The 3CL-protease is well conserved between different viruses. Most of the active drug-like molecules are directly derived from the natural substrates. The best work I found on looking at QM/MM interactions with the substrate are the work of Paasche, who spent a PhD with Bernd Engels looking at SARS-CoV(-1).

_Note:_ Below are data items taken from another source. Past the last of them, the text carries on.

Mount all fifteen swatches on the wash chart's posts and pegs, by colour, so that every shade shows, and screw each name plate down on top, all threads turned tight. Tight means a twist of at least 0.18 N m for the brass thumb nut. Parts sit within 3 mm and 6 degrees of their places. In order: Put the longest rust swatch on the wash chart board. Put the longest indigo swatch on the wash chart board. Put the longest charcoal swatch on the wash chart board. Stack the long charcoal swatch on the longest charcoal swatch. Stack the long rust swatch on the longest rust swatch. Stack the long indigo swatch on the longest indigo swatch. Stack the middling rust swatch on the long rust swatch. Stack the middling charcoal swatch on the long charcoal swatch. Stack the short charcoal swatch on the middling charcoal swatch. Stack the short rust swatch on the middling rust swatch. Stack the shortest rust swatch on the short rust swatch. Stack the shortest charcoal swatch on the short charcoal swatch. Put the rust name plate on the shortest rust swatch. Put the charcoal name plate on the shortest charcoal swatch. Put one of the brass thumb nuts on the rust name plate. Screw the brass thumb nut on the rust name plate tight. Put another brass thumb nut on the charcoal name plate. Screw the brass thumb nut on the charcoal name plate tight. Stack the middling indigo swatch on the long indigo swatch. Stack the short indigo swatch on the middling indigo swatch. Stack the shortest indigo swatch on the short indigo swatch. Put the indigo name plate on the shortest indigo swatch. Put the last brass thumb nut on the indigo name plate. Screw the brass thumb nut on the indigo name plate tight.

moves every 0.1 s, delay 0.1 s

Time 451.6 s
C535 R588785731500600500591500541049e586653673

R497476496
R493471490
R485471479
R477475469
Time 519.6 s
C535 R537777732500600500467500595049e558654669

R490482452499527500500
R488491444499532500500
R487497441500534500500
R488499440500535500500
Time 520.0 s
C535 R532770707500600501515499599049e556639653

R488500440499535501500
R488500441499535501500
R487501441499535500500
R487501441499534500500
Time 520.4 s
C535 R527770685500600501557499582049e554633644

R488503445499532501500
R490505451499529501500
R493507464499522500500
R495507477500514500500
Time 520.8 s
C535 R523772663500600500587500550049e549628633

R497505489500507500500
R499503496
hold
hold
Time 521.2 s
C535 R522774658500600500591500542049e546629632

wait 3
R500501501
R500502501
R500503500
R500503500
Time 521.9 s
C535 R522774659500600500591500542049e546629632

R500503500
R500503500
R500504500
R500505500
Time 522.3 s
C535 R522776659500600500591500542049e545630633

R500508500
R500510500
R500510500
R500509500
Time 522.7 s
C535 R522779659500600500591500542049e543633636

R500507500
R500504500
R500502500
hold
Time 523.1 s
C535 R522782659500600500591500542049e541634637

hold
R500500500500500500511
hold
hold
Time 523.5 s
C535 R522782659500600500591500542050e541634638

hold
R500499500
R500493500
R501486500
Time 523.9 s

The paper is probably the most dense high-level collection of their work.
Paasche, A., Zipper, A., Schäfer, S., Ziebuhr, J., Schirmeister, T., Engels, B. (2014). Evidence for Substrate Binding-Induced Zwitterion Formation in the Catalytic Cys-His Dyad of the SARS-CoV Main Protease. Biochemistry, 53(37), 5930–5946. https://doi.org/10.1021/bi400604t

But the details are better explained in his (freely available as a PDF below) thesis:

Paasche, A. (n.d.). Mechanistic Insights into SARS Coronavirus Main Protease by Computational Chemistry Methods. Retrieved from https://opus.bibliothek.uni-wuerzburg.de/frontdoor/index/index/year/2013/docId/6723

The thesis is probably also a good introduction to covalent inhibitors for this target. (For instance, see table 2-2, which lists all inhibitors as of 2013, with reference, PDB code, and activity.)